Bu kolay koşullarda, Rusya-İran’ın da boyun eğmesiyle- bazı tavizler elde etmesi karşılığında- Baas ise yenilgiyi kabul edip onay vermek zorunda kalmasıyla, Erdoğan-Bahçeli faşizmi son askeri saldırıyı örgütledi. Nusra-İslamcı cephesini sömürgeci himayesi altında iktidara getirdi.
Şimdi ABD/Batılı emperyalizm -siyonist İsrail-Erdoğan faşizmi İslamcı Suriye iktidarını himayeci sömürgeciliği altında örgütlüyor.

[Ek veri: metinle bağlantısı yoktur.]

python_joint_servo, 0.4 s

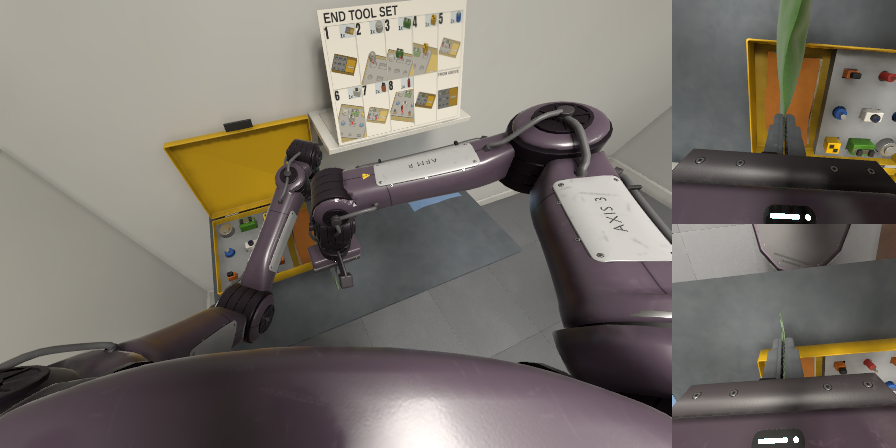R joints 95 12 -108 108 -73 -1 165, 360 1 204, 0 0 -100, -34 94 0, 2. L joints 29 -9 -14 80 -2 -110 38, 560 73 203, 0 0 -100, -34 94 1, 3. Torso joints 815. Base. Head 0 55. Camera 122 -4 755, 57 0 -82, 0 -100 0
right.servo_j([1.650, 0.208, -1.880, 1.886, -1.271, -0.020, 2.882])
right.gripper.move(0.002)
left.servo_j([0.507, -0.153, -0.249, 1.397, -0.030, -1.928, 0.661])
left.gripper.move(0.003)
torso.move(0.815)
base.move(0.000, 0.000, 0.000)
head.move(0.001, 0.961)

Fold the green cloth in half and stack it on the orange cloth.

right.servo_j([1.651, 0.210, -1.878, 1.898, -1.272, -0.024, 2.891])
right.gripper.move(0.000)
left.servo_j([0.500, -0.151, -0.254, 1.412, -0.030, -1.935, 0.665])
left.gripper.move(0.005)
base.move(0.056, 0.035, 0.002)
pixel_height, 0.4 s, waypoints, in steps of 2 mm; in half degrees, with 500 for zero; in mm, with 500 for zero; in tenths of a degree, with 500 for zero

Bu durum aynı zamanda Batılı emperyalist cephenin savaş hazırlığı içinde faşizmi geliştirme ve iktidara ortak etme politikasına da denk düşüyor.

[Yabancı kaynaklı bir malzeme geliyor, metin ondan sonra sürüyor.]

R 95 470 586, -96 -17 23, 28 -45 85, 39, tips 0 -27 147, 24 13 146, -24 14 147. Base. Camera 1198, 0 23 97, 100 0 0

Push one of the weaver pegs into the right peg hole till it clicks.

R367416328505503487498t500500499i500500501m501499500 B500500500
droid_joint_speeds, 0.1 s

Erdoğan faşizminin kalemşörlerinin Suriye’de Türkiye’nin işgalci himayeci sömürgeciliğini örtmek ve İslamcı faşizan gerici iktidarı korumak için onu hümanist kurtuluşçuluk olarak propagandası faşist demagojiyle halkı zehirlemekten başka bir şey değil elbette.
Liberallerin, Batılı emperyalistlerin Suriye’de İslamcı iktidarı liberal demokrasiye doğru yumuşatacağı propagandası da benzer zehirleyici.
Sahada askeri-siyasi karşıdevrimi yöneten Erdoğan-Bahçeli faşizmi, askeri saldırının başından başlayarak SMO çetelerini TSK desteğinde saldırıya geçirdi, Tıl Rıfat ve Mımbiç’i işgal ettti. Kobanî’ye saldırdı. HTŞ ve ÖSO’yu Deyr El Zor’a saldırttı ve fethetti. Fırat’ın doğusuna saldırmak ve 40 km derinlikte “güvenlik” bahaneli İsrailvari sömürgeci “genişleme” sağlamak, ayrıca Rojava devrimi güçlerini tasfiye etmek istiyor.
Bu bölgesel sömürgeci saldırganlık, Rojava devrimini ABD emperyalist blokuna muhtaç bırakmayla tasfiye olma tehlikesi koşullarını öne çıkarıyor.
Kuşkusuz Rojava devrimi güçleri direnecek ve devrimi savunacak. KDP’lileştirmeye karşı da direnecekler. Fakat devasa askeri güçler karşısında, manevra alanları şimdi daha zayıflamış olarak.
Yanısıra Türkiye ve bölgede Batılı emperyalist-siyonist İsrail blokunun savaşla yeniden pekiştireceği hakimiyetine karşı da, bölge gerici devletlerinin işgalci hakimiyet ve rekabetine karşı da, Rojava devrim güçleriyle kolkola işçi sınıfı ve halkların mücadelesini gerileyen koşullarda yeniden geliştirmek güncel devrimci sorumluluktur.